Sí, es de familia, efectivamente. Hubo una época en la que no sabía si me iba a dedicar al teatro finalmente; era muy bueno en matemáticas, pero al final me decidí por las letras. También dudé si estudiar arquitectura o diplomacia, pero acabé volviendo al teatro, ya en la universidad. Y la ópera es un género que me fascina desde siempre. Pero lo que más me apetece es dirigir obras contemporáneas porque no tienes que estar pendiente de otros precedentes. Tampoco reniego del gran repertorio, sobre todo de Verdi, de Puccini, de Donizetti o de Mozart. Oscilo entre la razón y la emotividad.
Y el aguante con ciertos divos.
Eso también influye. Precisamente lo peor de montar una ópera es la dispersión, la falta de unidad. Cuando se consigue un elenco compenetrado es excepcional; pero es muy difícil, porque cada uno va por libre y es inevitable que a algunos les interese más ir por la pasta sencillamente. Se crean fricciones, y muchas veces me he planteado: ¿qué hago yo aquí?
También le habrá pasado en otros géneros, incluso se habrá mareado un poco con su doble papel de actor y director.
Últimamente quiero interpretar más. Disfruto, sencillamente, y me planteo que por qué no lo hago más con todo lo que disfruto. El actor se desahoga más, explota, mientras que el director debe controlar. De todas formas, para las dos cosas me sirve mucho estar cerca de los actores y no perder las ganas. Entrar en escena siempre te refresca.
O te crea más conflictos.
Las neurosis de los dos son distintas. Dirigir es un vértigo, crea inseguridad por las decisiones que debes tomar. Debes encontrarte en un estado constante de creatividad y excitación. Te mueves entre el miedo, el placer y el dolor, y además cuenta con un plus: eres el responsable de todo el grupo.
Usted le da a todo, además: autores contemporáneos, musicales, clásicos. Ahora vuelve con la 'Orestiada', de Esquilo
Es mi primer clásico griego, pero, como digo, a todo cerdo le llega su San Martín.

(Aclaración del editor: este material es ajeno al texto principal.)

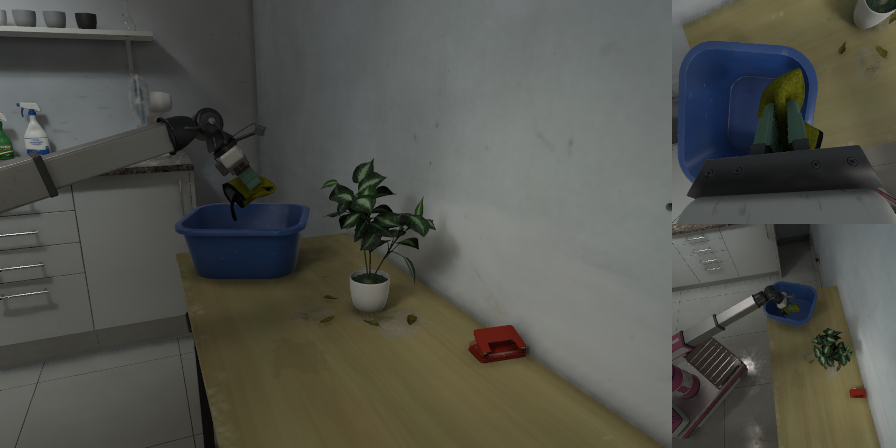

Pero lo cambiaré por la ópera que quiero montar ahora, Auge y caída de la ciudad de Mahagonny, de Bertolt Brecht y Kurt Weill, una mezcla explosiva para una obra que trata de cosas tan tangenciales como el capitalismo, por ejemplo. Es una prueba pura de la vitalidad de las vanguardias de principios del XX y que demuestra que los primeros que fueron surgiendo eran los mejores, como es el caso de Brecht y Weill, que convirtieron su arte en algo desbordante. Es una oportunidad fantástica para tirarse a la piscina, porque, mira, la vida es aleatoria, el arte también, ¿para qué frustrarnos?